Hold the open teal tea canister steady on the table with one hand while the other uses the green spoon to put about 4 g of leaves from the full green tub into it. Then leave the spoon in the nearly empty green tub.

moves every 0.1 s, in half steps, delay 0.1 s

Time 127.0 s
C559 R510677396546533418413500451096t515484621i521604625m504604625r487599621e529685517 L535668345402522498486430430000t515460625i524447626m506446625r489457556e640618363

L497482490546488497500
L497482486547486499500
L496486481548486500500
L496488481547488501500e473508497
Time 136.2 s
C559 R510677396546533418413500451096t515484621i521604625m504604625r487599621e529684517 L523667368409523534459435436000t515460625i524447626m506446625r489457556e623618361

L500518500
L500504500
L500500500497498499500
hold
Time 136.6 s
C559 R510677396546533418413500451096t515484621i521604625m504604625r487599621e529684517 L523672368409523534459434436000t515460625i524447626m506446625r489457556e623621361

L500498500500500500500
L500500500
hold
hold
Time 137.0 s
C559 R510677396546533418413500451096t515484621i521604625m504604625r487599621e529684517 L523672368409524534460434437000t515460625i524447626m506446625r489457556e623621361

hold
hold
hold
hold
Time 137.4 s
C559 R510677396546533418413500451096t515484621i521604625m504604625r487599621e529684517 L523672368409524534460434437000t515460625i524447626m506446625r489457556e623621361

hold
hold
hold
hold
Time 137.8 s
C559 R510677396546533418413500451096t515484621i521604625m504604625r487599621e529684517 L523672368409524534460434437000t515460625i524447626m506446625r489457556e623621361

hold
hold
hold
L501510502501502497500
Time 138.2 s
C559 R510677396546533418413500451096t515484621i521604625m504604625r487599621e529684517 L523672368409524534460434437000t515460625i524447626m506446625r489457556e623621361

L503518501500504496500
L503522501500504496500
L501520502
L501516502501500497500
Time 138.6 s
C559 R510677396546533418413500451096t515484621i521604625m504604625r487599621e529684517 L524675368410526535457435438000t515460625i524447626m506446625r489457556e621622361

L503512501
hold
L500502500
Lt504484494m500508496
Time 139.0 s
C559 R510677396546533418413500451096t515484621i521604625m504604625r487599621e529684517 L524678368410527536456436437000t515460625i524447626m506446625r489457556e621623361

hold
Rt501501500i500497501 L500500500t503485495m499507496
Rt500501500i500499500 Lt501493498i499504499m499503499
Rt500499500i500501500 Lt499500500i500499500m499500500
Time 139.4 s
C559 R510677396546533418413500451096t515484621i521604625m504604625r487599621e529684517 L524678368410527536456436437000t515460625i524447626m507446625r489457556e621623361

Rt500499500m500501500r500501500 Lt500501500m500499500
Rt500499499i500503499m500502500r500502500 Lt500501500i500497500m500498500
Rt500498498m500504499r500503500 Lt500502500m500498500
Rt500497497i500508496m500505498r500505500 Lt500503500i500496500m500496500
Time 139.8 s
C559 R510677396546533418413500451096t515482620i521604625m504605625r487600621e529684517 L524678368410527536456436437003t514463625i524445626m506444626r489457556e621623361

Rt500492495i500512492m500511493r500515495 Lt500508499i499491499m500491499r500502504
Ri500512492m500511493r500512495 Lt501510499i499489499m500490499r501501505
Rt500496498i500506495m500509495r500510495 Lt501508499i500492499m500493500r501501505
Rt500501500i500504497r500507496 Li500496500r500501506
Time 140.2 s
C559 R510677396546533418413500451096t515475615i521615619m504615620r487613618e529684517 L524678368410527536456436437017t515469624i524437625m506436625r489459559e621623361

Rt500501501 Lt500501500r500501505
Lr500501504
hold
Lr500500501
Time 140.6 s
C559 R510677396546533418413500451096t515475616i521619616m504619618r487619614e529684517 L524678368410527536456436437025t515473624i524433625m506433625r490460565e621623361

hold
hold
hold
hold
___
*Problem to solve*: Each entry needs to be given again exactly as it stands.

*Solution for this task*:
Hold the open teal tea canister steady on the table with one hand while the other uses the green spoon to put about 4 g of leaves from the full green tub into it. Then leave the spoon in the nearly empty green tub.

moves every 0.1 s, in half steps, delay 0.1 s

Time 127.0 s
C559 R510677396546533418413500451096t515484621i521604625m504604625r487599621e529685517 L535668345402522498486430430000t515460625i524447626m506446625r489457556e640618363

L497482490546488497500
L497482486547486499500
L496486481548486500500
L496488481547488501500e473508497
Time 136.2 s
C559 R510677396546533418413500451096t515484621i521604625m504604625r487599621e529684517 L523667368409523534459435436000t515460625i524447626m506446625r489457556e623618361

L500518500
L500504500
L500500500497498499500
hold
Time 136.6 s
C559 R510677396546533418413500451096t515484621i521604625m504604625r487599621e529684517 L523672368409523534459434436000t515460625i524447626m506446625r489457556e623621361

L500498500500500500500
L500500500
hold
hold
Time 137.0 s
C559 R510677396546533418413500451096t515484621i521604625m504604625r487599621e529684517 L523672368409524534460434437000t515460625i524447626m506446625r489457556e623621361

hold
hold
hold
hold
Time 137.4 s
C559 R510677396546533418413500451096t515484621i521604625m504604625r487599621e529684517 L523672368409524534460434437000t515460625i524447626m506446625r489457556e623621361

hold
hold
hold
hold
Time 137.8 s
C559 R510677396546533418413500451096t515484621i521604625m504604625r487599621e529684517 L523672368409524534460434437000t515460625i524447626m506446625r489457556e623621361

hold
hold
hold
L501510502501502497500
Time 138.2 s
C559 R510677396546533418413500451096t515484621i521604625m504604625r487599621e529684517 L523672368409524534460434437000t515460625i524447626m506446625r489457556e623621361

L503518501500504496500
L503522501500504496500
L501520502
L501516502501500497500
Time 138.6 s
C559 R510677396546533418413500451096t515484621i521604625m504604625r487599621e529684517 L524675368410526535457435438000t515460625i524447626m506446625r489457556e621622361

L503512501
hold
L500502500
Lt504484494m500508496
Time 139.0 s
C559 R510677396546533418413500451096t515484621i521604625m504604625r487599621e529684517 L524678368410527536456436437000t515460625i524447626m506446625r489457556e621623361

hold
Rt501501500i500497501 L500500500t503485495m499507496
Rt500501500i500499500 Lt501493498i499504499m499503499
Rt500499500i500501500 Lt499500500i500499500m499500500
Time 139.4 s
C559 R510677396546533418413500451096t515484621i521604625m504604625r487599621e529684517 L524678368410527536456436437000t515460625i524447626m507446625r489457556e621623361

Rt500499500m500501500r500501500 Lt500501500m500499500
Rt500499499i500503499m500502500r500502500 Lt500501500i500497500m500498500
Rt500498498m500504499r500503500 Lt500502500m500498500
Rt500497497i500508496m500505498r500505500 Lt500503500i500496500m500496500
Time 139.8 s
C559 R510677396546533418413500451096t515482620i521604625m504605625r487600621e529684517 L524678368410527536456436437003t514463625i524445626m506444626r489457556e621623361

Rt500492495i500512492m500511493r500515495 Lt500508499i499491499m500491499r500502504
Ri500512492m500511493r500512495 Lt501510499i499489499m500490499r501501505
Rt500496498i500506495m500509495r500510495 Lt501508499i500492499m500493500r501501505
Rt500501500i500504497r500507496 Li500496500r500501506
Time 140.2 s
C559 R510677396546533418413500451096t515475615i521615619m504615620r487613618e529684517 L524678368410527536456436437017t515469624i524437625m506436625r489459559e621623361

Rt500501501 Lt500501500r500501505
Lr500501504
hold
Lr500500501
Time 140.6 s
C559 R510677396546533418413500451096t515475616i521619616m504619618r487619614e529684517 L524678368410527536456436437025t515473624i524433625m506433625r490460565e621623361

hold
hold
hold
hold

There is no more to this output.